Yeah, complexity wise, I would say that it depends, to be honest.

If you are doing a blue green deployment that can be slightly complex because of course you need to understand what will become green or what is always pointing to blue.

What I mean by that, for example, is if you are, let's say you are creating a green environment,.

Thus the green environment point to a green content management system, green commerce solution, green search provider or what not.

Or do they all point to the blue?

So understanding what is green and understanding what is blue can be a little complex to set up because your application has to be flexible to almost point to production or staging anytime you want, right?

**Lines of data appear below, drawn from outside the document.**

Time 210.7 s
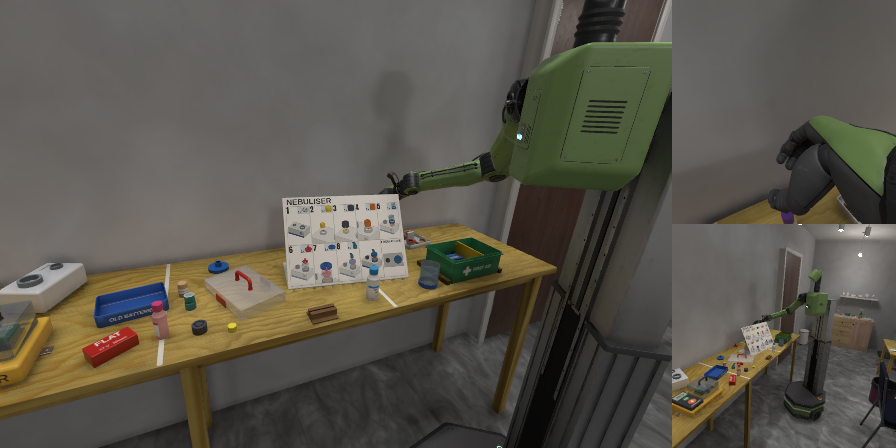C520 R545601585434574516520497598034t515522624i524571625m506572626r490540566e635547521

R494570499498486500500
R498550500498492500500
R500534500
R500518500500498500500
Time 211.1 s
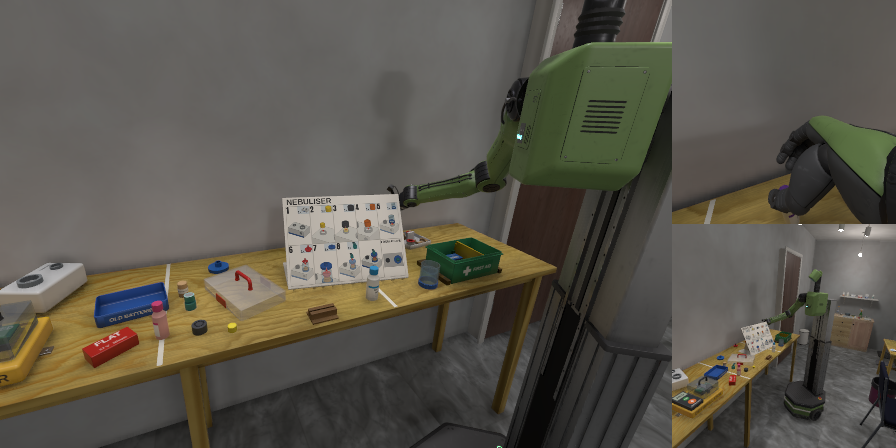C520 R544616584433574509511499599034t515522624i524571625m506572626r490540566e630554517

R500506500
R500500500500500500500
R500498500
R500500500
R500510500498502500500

So there are those complexities.

But again, when you are doing the released version, also there are complexities but just in a different way.

So both are complex to set up in their own ways.

It's really just down to thinking about what type of application is this? .

And is this more suited to continuous deployment so that we can get faster iterations?

Or is this application more suited to release deployments so that we can have rigour?

And usually that boils down to time to market.

If you want something quick, then it has to go through continuous deployment.

However, if the cost of deploying something bad is really high, then you put a lot of rigour towards it.

So for, for example, for many banking applications, I wouldn't do continuous deployment because if the cost of it not working is a lot greater than iterating quickly.

However, for a lot of e-commerce software,.

A lot of more content management, all this stuff, you know,.

To iterate quicker is a lot more important than rigour.